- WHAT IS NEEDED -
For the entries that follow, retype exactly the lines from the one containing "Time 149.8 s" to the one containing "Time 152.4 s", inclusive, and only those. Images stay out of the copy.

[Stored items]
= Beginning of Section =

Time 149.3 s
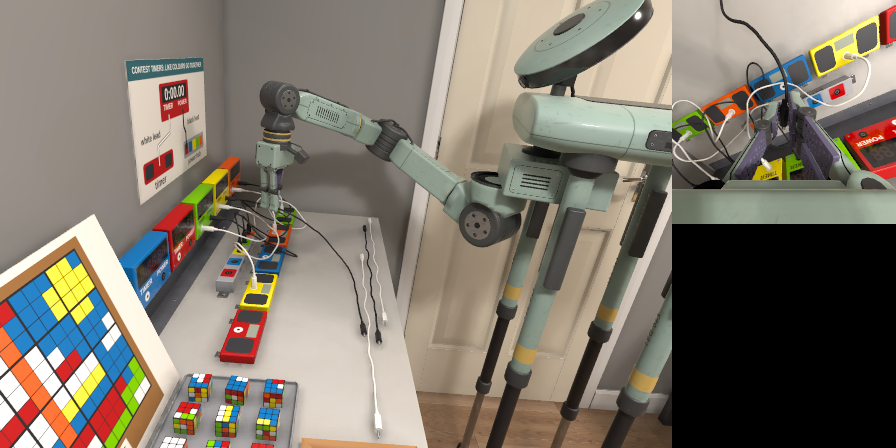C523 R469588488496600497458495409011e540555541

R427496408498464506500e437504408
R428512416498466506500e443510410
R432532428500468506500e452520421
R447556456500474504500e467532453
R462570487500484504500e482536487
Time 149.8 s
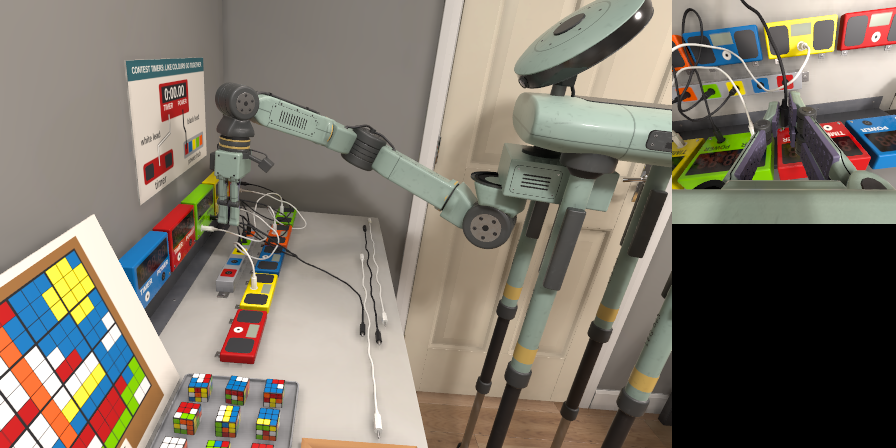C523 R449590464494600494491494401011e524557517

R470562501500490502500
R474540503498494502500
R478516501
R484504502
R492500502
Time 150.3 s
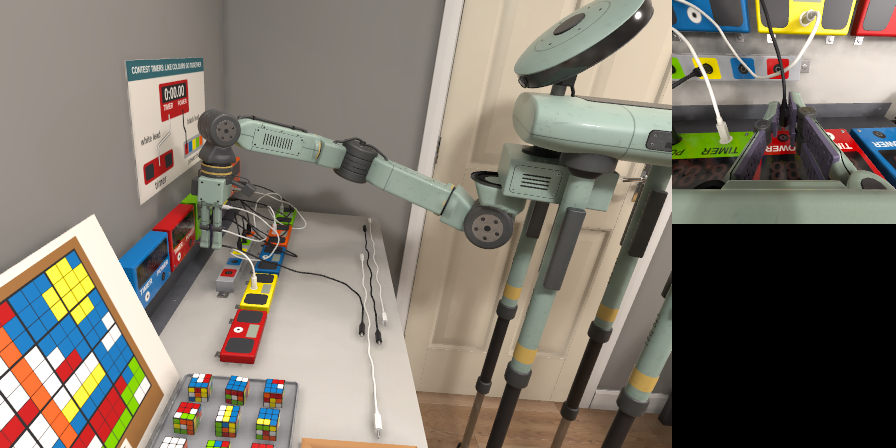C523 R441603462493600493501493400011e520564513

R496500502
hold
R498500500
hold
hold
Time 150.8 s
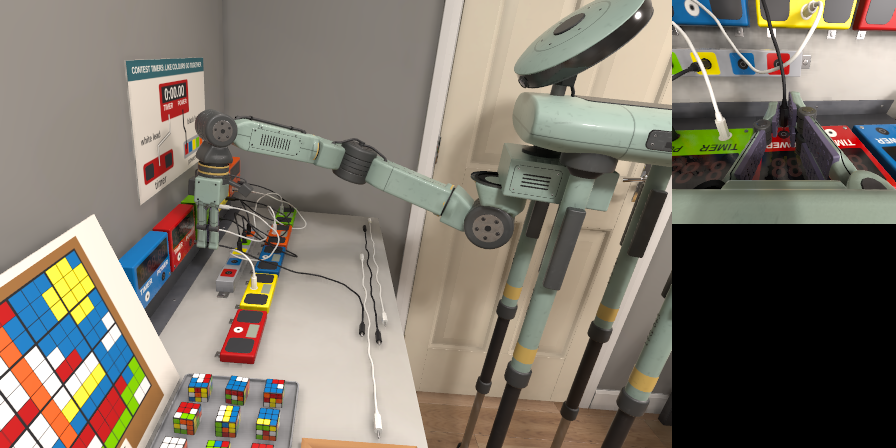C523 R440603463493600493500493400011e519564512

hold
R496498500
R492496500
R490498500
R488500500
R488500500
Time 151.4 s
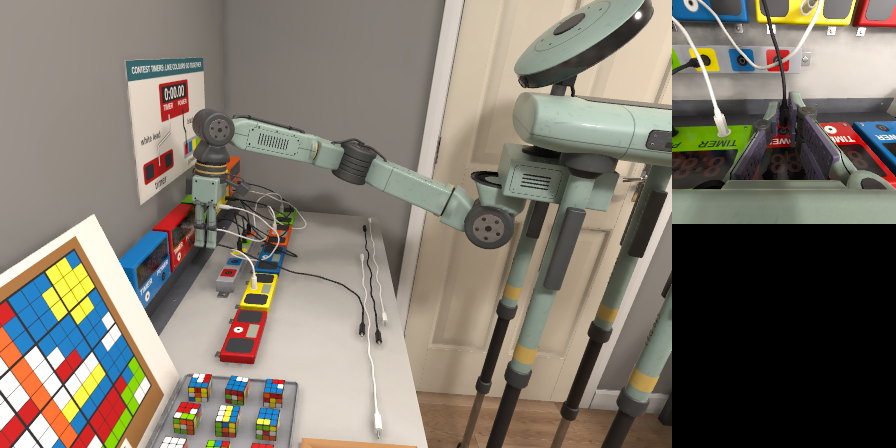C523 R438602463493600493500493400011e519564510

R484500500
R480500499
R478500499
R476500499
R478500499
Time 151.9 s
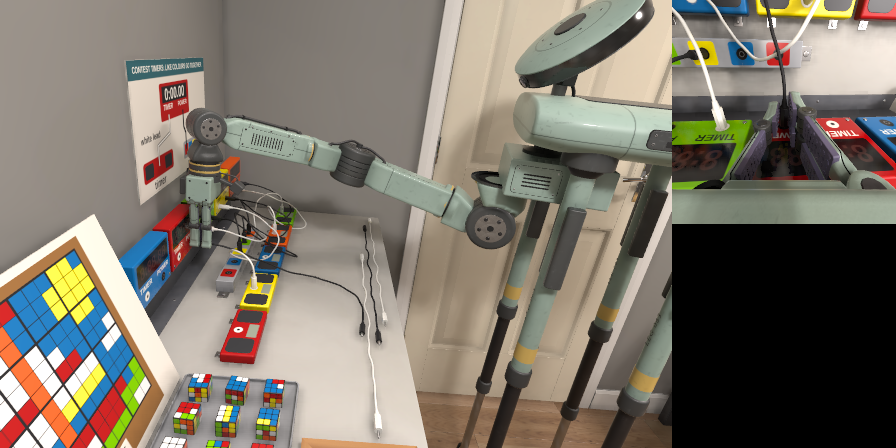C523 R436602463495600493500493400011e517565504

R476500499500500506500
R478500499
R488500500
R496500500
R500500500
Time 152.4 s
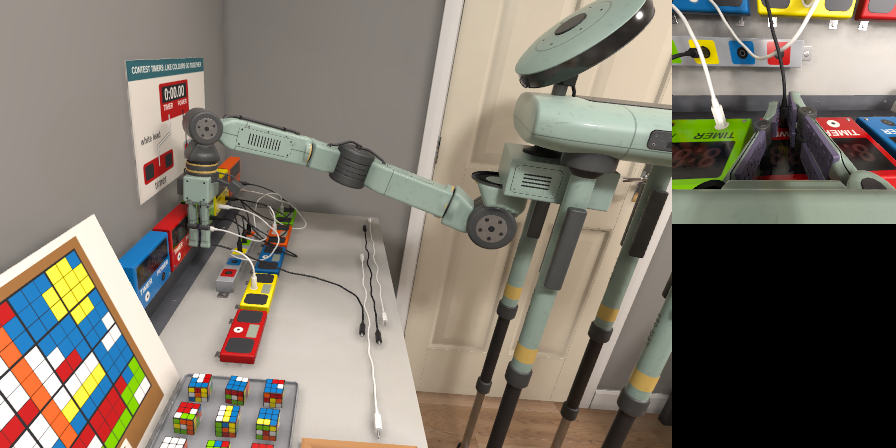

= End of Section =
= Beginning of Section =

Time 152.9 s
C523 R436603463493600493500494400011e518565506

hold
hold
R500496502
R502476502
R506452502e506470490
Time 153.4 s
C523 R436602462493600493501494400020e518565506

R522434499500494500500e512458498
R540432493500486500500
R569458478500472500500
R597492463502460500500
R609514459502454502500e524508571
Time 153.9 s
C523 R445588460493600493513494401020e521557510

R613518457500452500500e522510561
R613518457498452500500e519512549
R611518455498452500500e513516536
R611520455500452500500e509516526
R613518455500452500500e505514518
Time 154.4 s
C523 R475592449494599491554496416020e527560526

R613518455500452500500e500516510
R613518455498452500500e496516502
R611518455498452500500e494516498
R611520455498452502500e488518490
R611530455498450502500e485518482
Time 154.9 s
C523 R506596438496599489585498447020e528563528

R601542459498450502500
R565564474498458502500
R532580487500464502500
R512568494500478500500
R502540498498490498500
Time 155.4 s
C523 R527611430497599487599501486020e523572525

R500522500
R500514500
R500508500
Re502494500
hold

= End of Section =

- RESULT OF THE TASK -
Time 149.8 s
C523 R449590464494600494491494401011e524557517

R470562501500490502500
R474540503498494502500
R478516501
R484504502
R492500502
Time 150.3 s
C523 R441603462493600493501493400011e520564513

R496500502
hold
R498500500
hold
hold
Time 150.8 s
C523 R440603463493600493500493400011e519564512

hold
R496498500
R492496500
R490498500
R488500500
R488500500
Time 151.4 s
C523 R438602463493600493500493400011e519564510

R484500500
R480500499
R478500499
R476500499
R478500499
Time 151.9 s
C523 R436602463495600493500493400011e517565504

R476500499500500506500
R478500499
R488500500
R496500500
R500500500
Time 152.4 s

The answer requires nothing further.